The energy \( {H_N} \) is “almost” given by \( {I(\mu_N)} \), where the infinite terms on the diagonal are forgotten.

Large deviations principle. Theorem 1 below is our first main result. It is of topological nature, inspired from the available results for logarithmic Coulomb gases in random matrix theory BenArous and Guionnet, BenArous and Zeitouni, Hiai and Petz, Hardy. We equip \( {\mathcal{M}_1(\mathbb{R}^d)} \) with the weak topology, defined by duality with bounded continuous functions. For any set \( {A\subset\mathcal{M}_1(\mathbb{R}^d)} \) we denote by \( {\mathrm{int}{A}} \), \( {\mathrm{clo}{A}} \) the interior and closure of \( {A} \) with respect to this topology. This topology can be metrized by the Fortet-Mourier distance defined by (see also Rachev and Rüschendorf):

\[ d_{\mathrm{FM}}(\mu,\nu)= \sup_{\max(|f|_\infty,|f|_{\mathrm{Lip}})\leq 1}\left\{\int\!f\,d\mu-\int\!f\,d\nu\right\}, \]


\[ |f|_\infty=\sup|f| \quad\mbox{and}\quad |f|_{\mathrm{Lip}}=\sup_{x\neq y}\frac{|f(x)-f(y)|}{|x-y|}. \]

To formulate the large deviations result we need to introduce the following additional technical assumption:

  • (H4) For all \( {\nu \in \mathcal{M}_1(\mathbb{R}^d)} \) such that \( {I(\nu)<+\infty} \), there is a sequence \( {(\nu_n)_{n\in \mathbb{N}}} \) of probability measures, absolutely continuous with respect to Lebesgue, such that \( {\nu_n} \) converges weakly to \( {\nu} \) and \( {I(\nu_n) \rightarrow I(\nu),} \) when \( {n\rightarrow\infty.} \)

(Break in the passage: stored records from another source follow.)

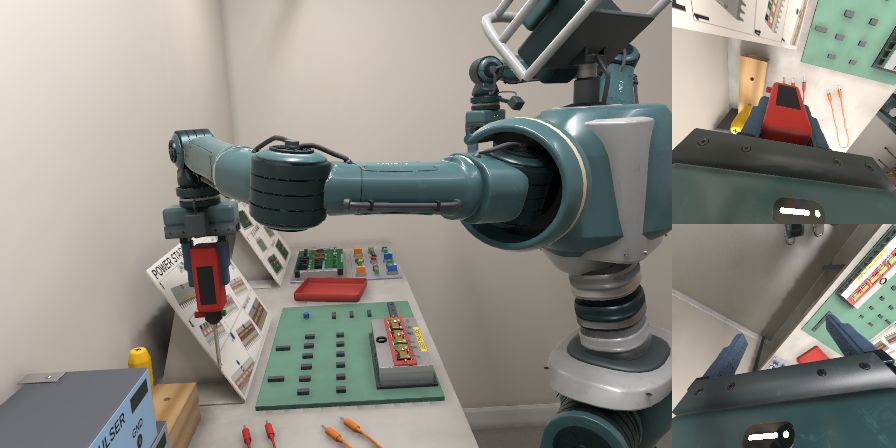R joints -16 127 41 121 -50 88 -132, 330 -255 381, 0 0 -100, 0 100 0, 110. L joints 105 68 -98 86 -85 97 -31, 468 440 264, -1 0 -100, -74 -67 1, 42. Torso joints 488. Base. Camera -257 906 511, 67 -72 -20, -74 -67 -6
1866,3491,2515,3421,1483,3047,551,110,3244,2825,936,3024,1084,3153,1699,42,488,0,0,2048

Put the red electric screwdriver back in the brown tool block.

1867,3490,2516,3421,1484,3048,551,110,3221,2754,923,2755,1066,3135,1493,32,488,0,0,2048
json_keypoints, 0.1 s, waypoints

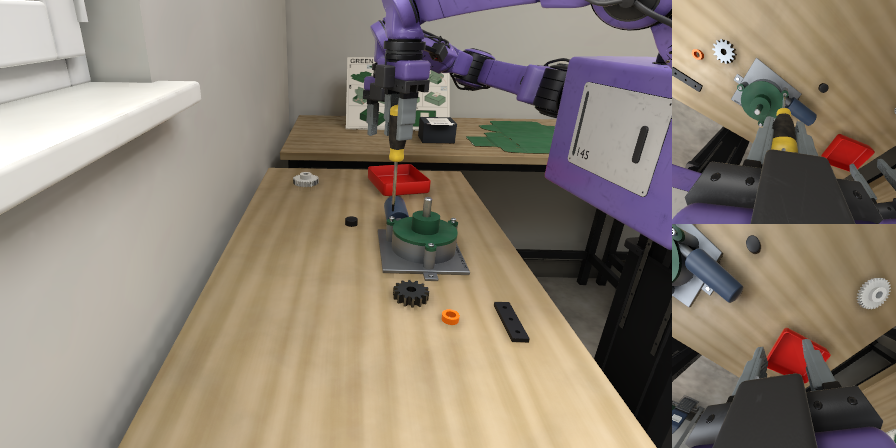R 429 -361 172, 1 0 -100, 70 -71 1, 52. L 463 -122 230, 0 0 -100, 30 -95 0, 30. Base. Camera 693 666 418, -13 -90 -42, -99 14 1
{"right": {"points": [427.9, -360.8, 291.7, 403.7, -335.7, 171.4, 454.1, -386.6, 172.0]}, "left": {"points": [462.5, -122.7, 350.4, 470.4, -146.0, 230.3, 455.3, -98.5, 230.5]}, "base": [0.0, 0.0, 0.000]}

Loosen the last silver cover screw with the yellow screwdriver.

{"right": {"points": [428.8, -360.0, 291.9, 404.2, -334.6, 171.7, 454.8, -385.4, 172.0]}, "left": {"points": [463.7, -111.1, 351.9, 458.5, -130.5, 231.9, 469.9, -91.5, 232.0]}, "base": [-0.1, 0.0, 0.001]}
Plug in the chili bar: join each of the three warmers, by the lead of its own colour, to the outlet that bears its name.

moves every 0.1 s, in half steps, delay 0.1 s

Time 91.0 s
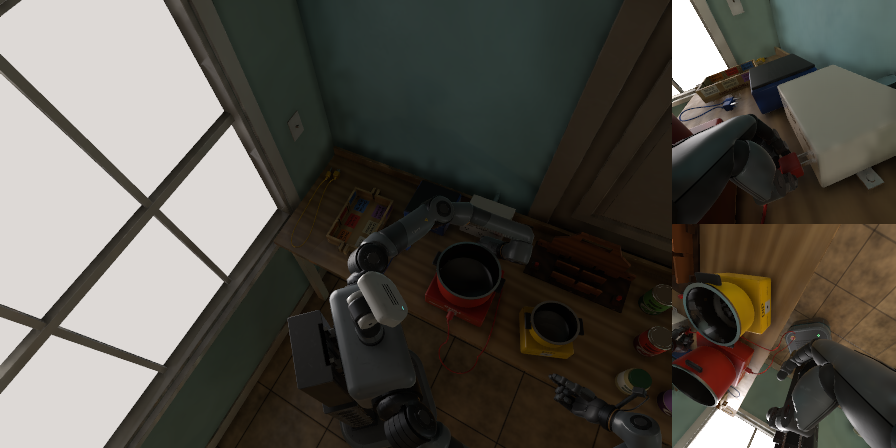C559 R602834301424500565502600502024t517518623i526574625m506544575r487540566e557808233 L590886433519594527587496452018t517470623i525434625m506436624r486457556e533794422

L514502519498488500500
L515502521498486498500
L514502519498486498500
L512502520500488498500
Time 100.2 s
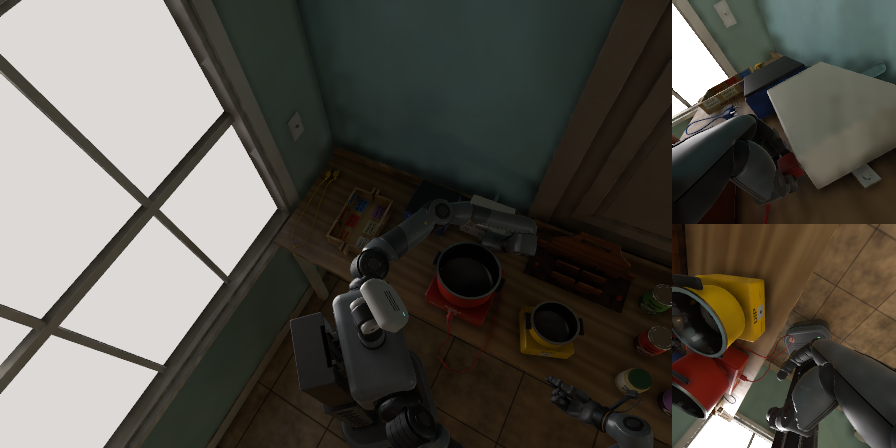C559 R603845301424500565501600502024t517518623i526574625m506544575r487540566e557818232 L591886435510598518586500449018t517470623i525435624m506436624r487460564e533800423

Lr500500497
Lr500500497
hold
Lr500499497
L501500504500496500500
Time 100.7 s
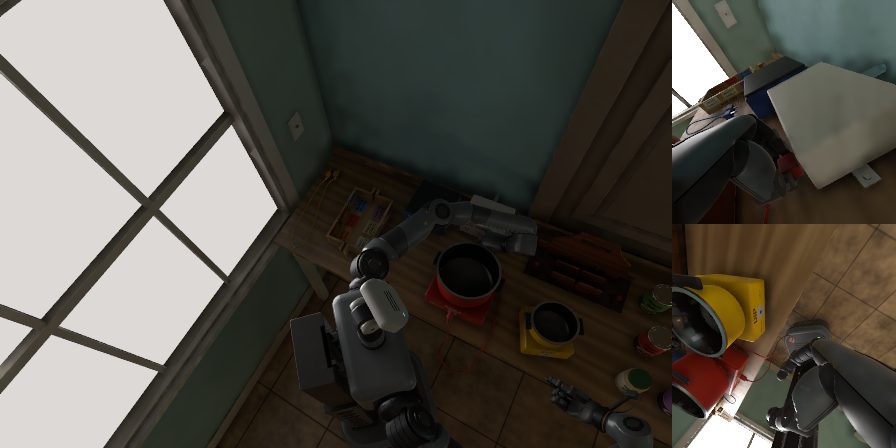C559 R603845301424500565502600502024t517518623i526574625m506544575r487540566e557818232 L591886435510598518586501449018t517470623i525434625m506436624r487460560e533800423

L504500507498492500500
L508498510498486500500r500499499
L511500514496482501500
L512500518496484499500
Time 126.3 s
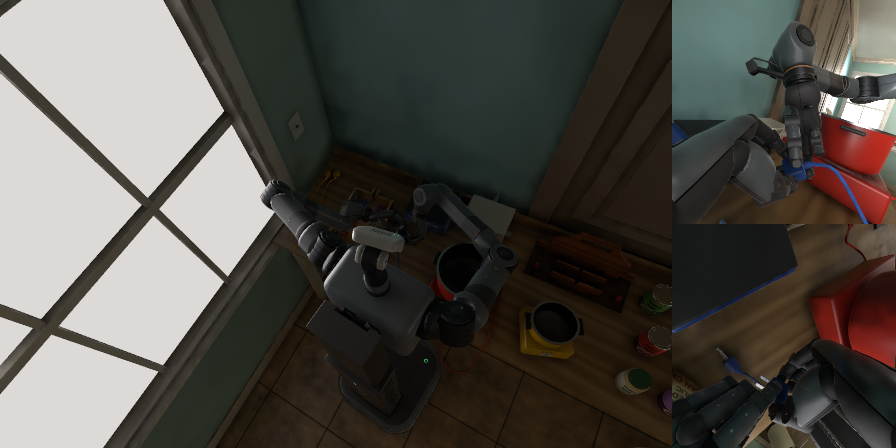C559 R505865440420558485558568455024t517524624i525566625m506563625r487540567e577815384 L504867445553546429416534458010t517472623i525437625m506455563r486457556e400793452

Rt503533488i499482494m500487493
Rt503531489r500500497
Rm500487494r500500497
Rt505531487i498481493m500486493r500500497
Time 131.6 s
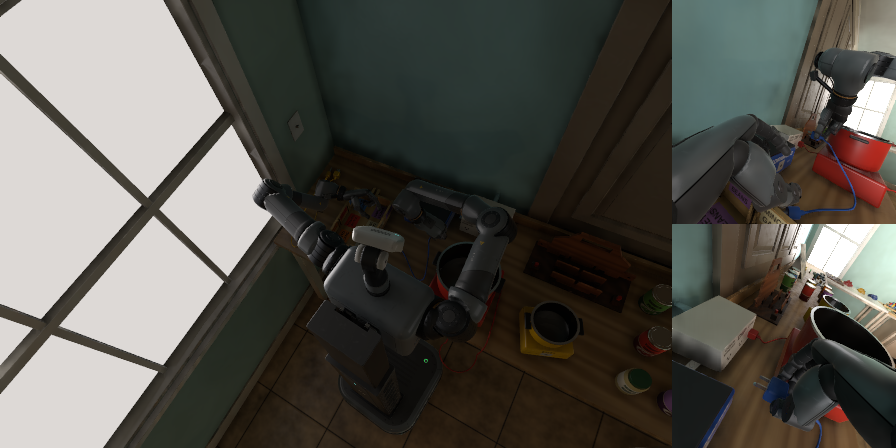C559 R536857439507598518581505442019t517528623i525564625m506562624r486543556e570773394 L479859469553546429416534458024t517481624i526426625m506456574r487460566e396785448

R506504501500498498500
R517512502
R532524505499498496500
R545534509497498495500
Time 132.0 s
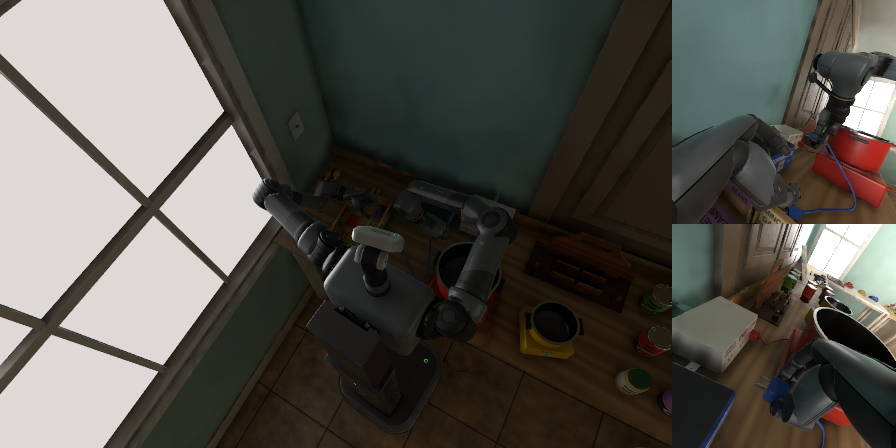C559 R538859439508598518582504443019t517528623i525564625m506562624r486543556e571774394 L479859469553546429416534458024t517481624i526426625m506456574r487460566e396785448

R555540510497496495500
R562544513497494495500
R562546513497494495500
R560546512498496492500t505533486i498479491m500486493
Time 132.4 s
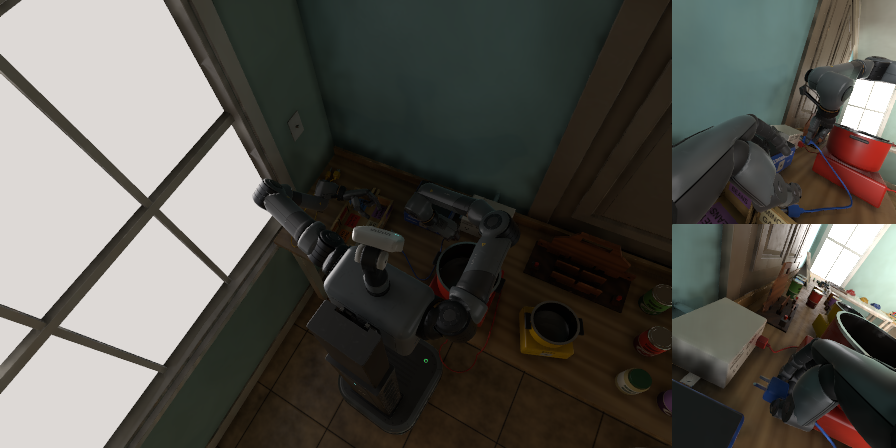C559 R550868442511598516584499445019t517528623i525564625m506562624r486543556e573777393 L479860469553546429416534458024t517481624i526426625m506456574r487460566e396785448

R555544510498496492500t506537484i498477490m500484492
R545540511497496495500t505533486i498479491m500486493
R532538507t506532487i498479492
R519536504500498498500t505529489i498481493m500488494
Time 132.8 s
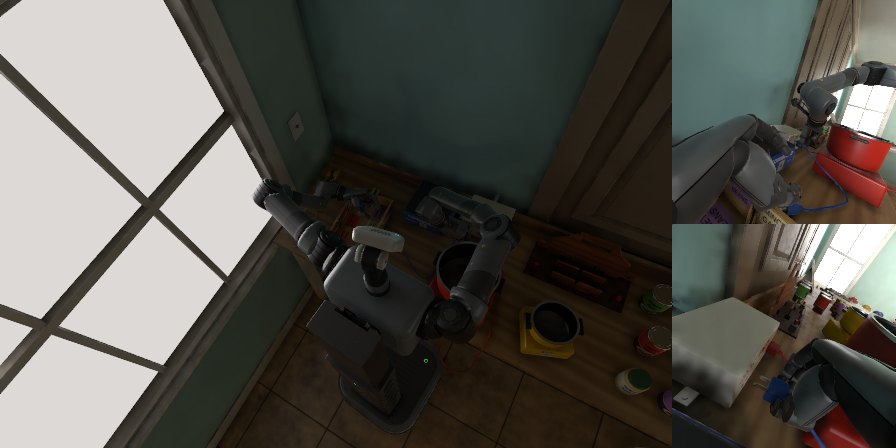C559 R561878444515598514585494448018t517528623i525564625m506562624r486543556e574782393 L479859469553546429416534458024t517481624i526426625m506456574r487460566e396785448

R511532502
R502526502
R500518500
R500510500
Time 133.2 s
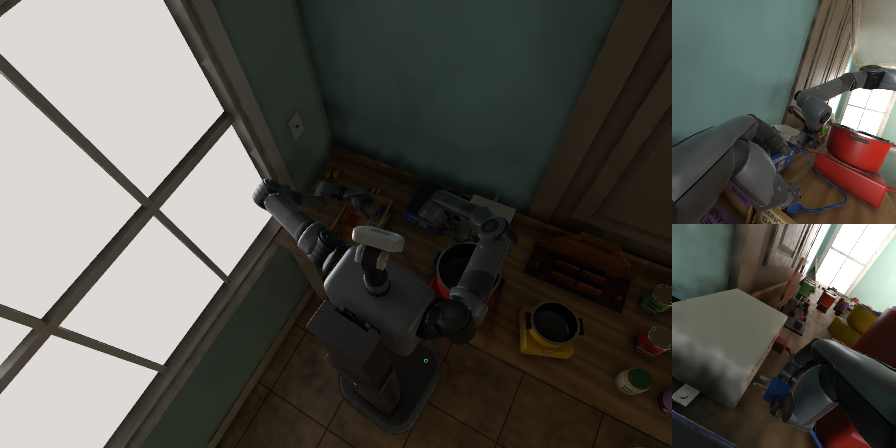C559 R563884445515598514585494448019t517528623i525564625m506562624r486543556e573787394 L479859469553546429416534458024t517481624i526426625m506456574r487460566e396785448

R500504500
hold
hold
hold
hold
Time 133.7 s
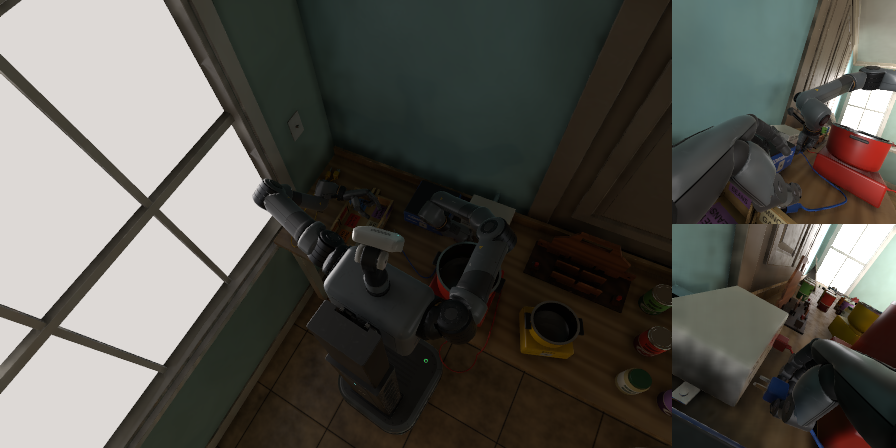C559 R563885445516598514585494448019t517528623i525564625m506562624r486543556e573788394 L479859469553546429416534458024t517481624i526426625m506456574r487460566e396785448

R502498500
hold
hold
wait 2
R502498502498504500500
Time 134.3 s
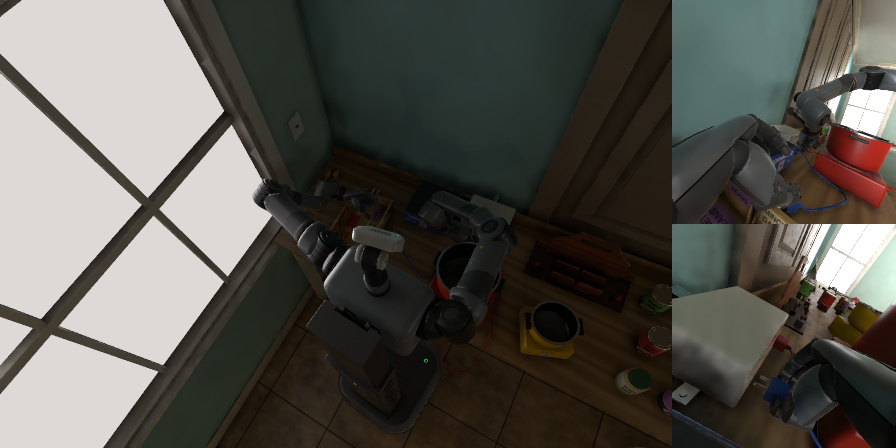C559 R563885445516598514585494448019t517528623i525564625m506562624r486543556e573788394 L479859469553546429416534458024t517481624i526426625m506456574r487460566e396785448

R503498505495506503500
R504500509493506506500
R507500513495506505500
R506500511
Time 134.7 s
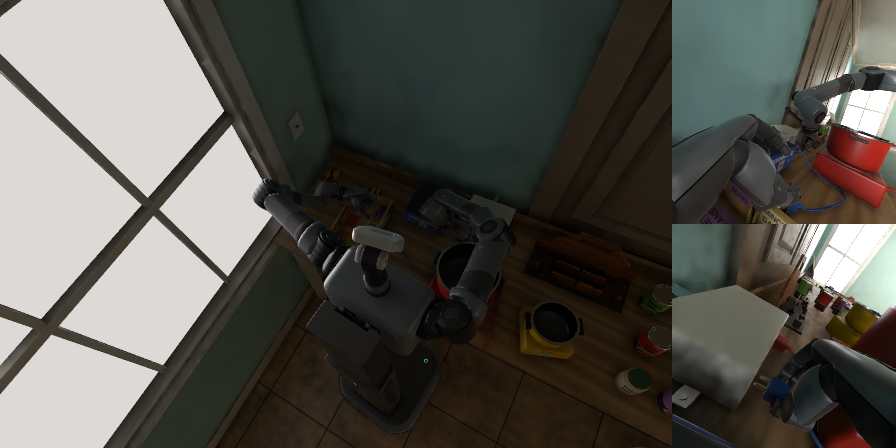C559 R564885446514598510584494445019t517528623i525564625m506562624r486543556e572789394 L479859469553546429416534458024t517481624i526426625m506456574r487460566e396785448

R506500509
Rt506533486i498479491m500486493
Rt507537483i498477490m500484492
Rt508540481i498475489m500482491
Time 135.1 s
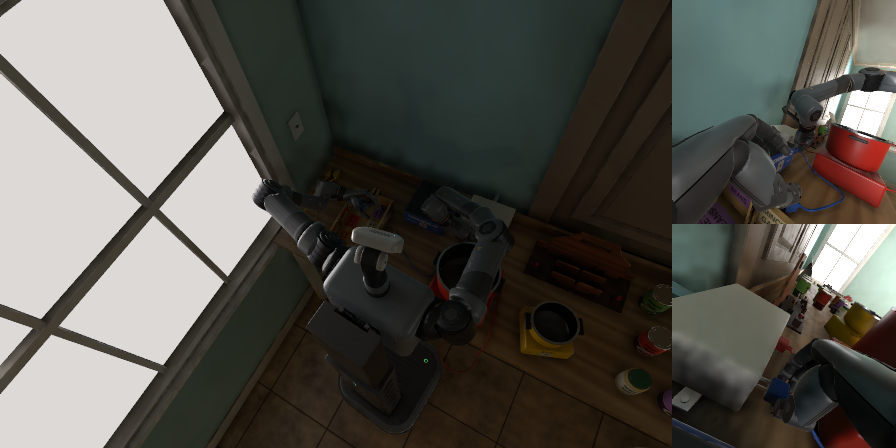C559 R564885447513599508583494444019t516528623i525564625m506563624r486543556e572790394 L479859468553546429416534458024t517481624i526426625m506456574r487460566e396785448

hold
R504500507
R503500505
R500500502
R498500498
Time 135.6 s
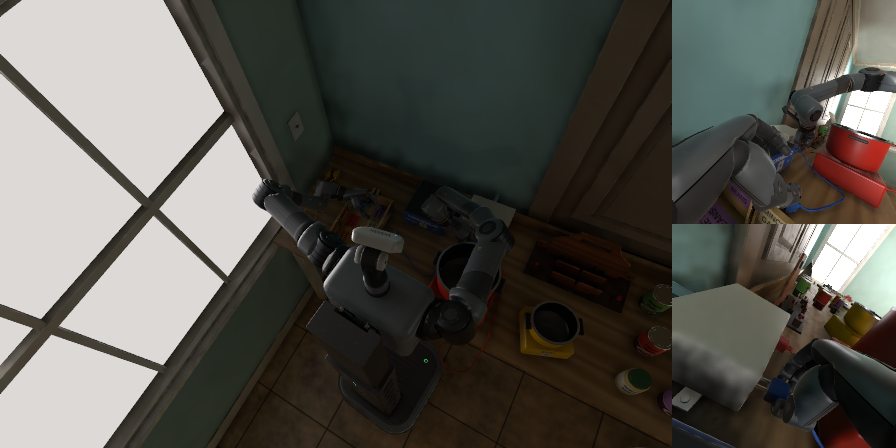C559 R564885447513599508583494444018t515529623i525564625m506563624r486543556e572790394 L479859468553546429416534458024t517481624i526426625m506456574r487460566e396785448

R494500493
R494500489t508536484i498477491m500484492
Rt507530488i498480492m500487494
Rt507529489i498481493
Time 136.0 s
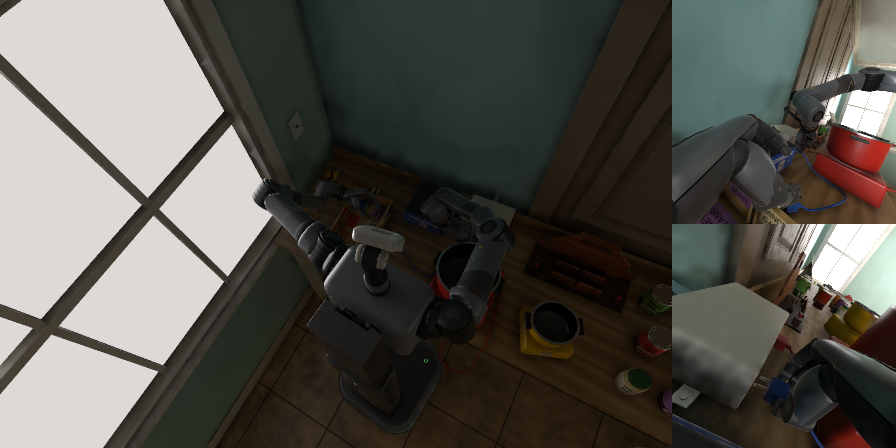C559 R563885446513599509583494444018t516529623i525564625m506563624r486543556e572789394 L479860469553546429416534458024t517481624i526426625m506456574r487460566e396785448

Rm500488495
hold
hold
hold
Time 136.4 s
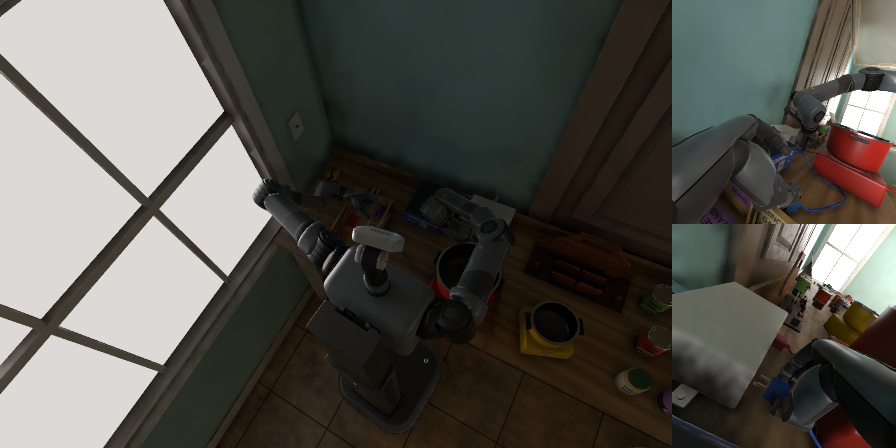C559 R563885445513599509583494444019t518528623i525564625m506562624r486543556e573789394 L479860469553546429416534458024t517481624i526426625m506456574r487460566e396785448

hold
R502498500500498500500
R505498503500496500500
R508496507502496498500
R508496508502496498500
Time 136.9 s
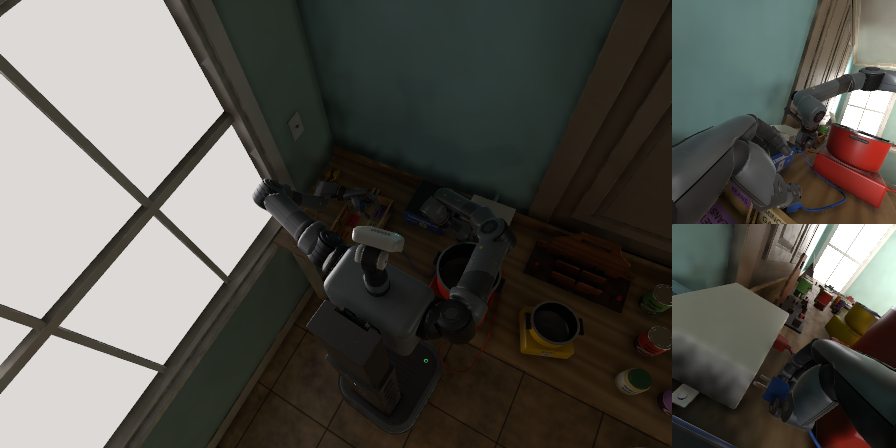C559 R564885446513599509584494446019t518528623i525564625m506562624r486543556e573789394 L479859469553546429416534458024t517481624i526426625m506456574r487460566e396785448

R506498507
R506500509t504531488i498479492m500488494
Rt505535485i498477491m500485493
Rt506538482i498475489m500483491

It turns out that assumption (H4) is satisfied for a very large class of potentials \( {V,W} \), including the special case in which the function \( {I} \) is convex, which is typically the case for the Coulomb and Riesz intercations.

In all the paper, if \( {(a_N)_{N}} \) and \( {(b_N)_{N}} \) are non negative sequences, the notation \( {a_N \gg b_N} \) means that \( {a_N=b_Nc_N} \), for some \( {c_N} \) that goes to \( {+\infty} \) when \( {N\rightarrow\infty.} \)

Theorem 1 (Large Deviations Principle) Suppose that

\[ \beta_N\gg N\log(N). \]

If (H1)-(H2)-(H3) are satisfied then

  1. \( {I} \) has compact level sets (and is thus lower semi-continuous) and

    \[ \inf_{\mathcal{M}_1(\mathbb{R}^d)}I>-\infty; \]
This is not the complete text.